General-Purpose: Llama 3.1 8B
Meta's Llama 3.1 8B instruct model is the default starting point for home AI users and the most widely used open model in the Ollama ecosystem. It handles general conversation, summarisation, question-answering, writing assistance, and basic reasoning well. At Q4_K_M quantisation, it requires approximately 4.7GB of RAM, which fits in systems with 8GB or more total RAM with adequate headroom.
Pull command: ollama pull llama3.1:8b
Llama 3.1 supports a 128,000-token context window in its full form, though Ollama's default context length is 2,048 tokens unless configured otherwise. If you need to process long documents, set the context length in the Ollama model configuration. The Llama 3.1 family also includes a 70B parameter version for hardware with sufficient RAM (35 to 40GB available), which offers substantially better reasoning and instruction-following capability at the cost of significantly slower inference.
Coding: Qwen2.5-Coder 7B and DeepSeek Coder V2
General-purpose models handle basic code tasks adequately, but models trained specifically on code perform noticeably better for debugging, code generation, and code explanation. Two models stand out at the 7B to 16B range that fits in typical home hardware.
Qwen2.5-Coder 7B from Alibaba is the strongest 7B-class coding model available at this size. It fits in the same RAM envelope as Llama 3.1 8B and handles code completion, debugging, and code explanation across multiple programming languages including Python, JavaScript, Go, Rust, and others. It is the first choice for coding assistance on hardware with 8 to 16GB available for inference.
Pull command: ollama pull qwen2.5-coder:7b
DeepSeek Coder V2 16B requires approximately 10GB of RAM at Q4 quantisation and delivers a meaningful step up in code quality and reasoning ability over 7B models. If your hardware has 16GB or more available for inference (32GB total RAM recommended), DeepSeek Coder V2 is the coding model to use for complex tasks.
Pull command: ollama pull deepseek-coder-v2:16b
Low-RAM Hardware: Phi-3 Mini and Gemma 2 2B
For hardware with limited RAM available for inference (NAS devices, mini-PCs with 8GB total, or systems with heavy background processes), models below 4B parameters provide useful responses at minimal RAM cost.
Microsoft Phi-3 Mini (3.8B) was designed specifically for efficient inference on constrained hardware. Despite its small size, it handles question-answering, summarisation, and basic reasoning well. At Q4 quantisation it requires approximately 2.3GB of RAM, leaving headroom even on a NAS with 8GB total RAM sharing with the OS and running services.
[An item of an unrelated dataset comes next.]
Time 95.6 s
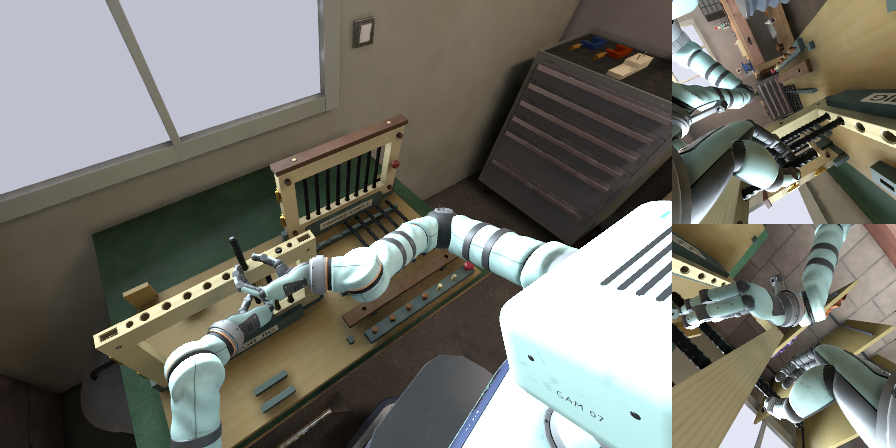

Pull command: ollama pull phi3:mini
Google Gemma 2 2B is even smaller at approximately 1.6GB at Q4 quantisation and generates tokens quickly enough for interactive use even on slower hardware. It is more limited in reasoning capability than Phi-3 Mini but may be the only viable option on hardware with less than 4GB available for inference.
Pull command: ollama pull gemma2:2b
Multilingual and Multi-Task: Qwen2 7B
Llama 3.1 and most Western models are trained predominantly on English text. For multilingual use cases including Chinese, Japanese, Korean, Spanish, French, German, and others, the Qwen2 family from Alibaba is the strongest open-source option at each parameter tier. Qwen2 7B handles multilingual conversation, translation, and instruction-following significantly better than Llama-family models at the same size.
Pull command: ollama pull qwen2:7b
If you are running inference primarily in English, Llama 3.1 8B will outperform Qwen2 7B on most English-language benchmarks. If you need strong multilingual capability or work primarily in a non-English language, Qwen2 7B is the better default choice.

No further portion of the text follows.